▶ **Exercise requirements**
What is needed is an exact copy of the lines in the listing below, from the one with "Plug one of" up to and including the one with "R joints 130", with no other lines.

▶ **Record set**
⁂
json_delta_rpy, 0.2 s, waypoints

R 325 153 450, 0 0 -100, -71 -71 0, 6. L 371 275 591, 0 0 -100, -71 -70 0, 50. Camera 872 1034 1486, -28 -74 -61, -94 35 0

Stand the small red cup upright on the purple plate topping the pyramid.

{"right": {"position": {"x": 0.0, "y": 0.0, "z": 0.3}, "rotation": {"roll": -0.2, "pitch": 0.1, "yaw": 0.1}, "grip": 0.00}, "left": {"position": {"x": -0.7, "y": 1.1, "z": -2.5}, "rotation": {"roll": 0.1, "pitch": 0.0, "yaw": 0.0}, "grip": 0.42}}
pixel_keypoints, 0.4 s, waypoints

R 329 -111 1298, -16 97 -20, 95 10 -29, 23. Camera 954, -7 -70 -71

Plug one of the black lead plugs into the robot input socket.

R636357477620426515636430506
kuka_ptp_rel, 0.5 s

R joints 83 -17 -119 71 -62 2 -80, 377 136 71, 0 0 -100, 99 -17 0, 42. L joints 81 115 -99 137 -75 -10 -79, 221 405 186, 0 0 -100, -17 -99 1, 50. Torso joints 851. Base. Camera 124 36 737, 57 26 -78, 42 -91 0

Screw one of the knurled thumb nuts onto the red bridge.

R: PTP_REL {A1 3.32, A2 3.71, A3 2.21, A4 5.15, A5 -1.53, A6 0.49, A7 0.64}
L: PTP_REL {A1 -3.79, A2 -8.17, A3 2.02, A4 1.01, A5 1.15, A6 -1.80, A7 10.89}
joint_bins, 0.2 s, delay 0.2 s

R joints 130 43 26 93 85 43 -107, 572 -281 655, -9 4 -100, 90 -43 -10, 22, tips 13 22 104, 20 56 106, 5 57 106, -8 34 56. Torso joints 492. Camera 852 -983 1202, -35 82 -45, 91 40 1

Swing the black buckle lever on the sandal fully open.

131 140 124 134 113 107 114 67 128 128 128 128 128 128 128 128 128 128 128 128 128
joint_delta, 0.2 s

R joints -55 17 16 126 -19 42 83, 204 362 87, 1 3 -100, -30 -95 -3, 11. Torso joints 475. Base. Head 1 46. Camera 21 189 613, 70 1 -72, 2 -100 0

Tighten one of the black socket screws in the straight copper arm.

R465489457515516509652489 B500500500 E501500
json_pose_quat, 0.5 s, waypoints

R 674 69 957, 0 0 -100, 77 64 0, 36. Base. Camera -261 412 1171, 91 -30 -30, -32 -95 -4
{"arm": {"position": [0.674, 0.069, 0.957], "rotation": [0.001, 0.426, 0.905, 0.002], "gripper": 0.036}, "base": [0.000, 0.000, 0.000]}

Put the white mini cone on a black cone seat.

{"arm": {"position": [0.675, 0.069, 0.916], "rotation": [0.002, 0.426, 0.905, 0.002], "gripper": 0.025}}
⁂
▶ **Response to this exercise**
Plug one of the black lead plugs into the robot input socket.

R636357477620426515636430506
kuka_ptp_rel, 0.5 s

R joints 83 -17 -119 71 -62 2 -80, 377 136 71, 0 0 -100, 99 -17 0, 42. L joints 81 115 -99 137 -75 -10 -79, 221 405 186, 0 0 -100, -17 -99 1, 50. Torso joints 851. Base. Camera 124 36 737, 57 26 -78, 42 -91 0

Screw one of the knurled thumb nuts onto the red bridge.

R: PTP_REL {A1 3.32, A2 3.71, A3 2.21, A4 5.15, A5 -1.53, A6 0.49, A7 0.64}
L: PTP_REL {A1 -3.79, A2 -8.17, A3 2.02, A4 1.01, A5 1.15, A6 -1.80, A7 10.89}
joint_bins, 0.2 s, delay 0.2 s

R joints 130 43 26 93 85 43 -107, 572 -281 655, -9 4 -100, 90 -43 -10, 22, tips 13 22 104, 20 56 106, 5 57 106, -8 34 56. Torso joints 492. Camera 852 -983 1202, -35 82 -45, 91 40 1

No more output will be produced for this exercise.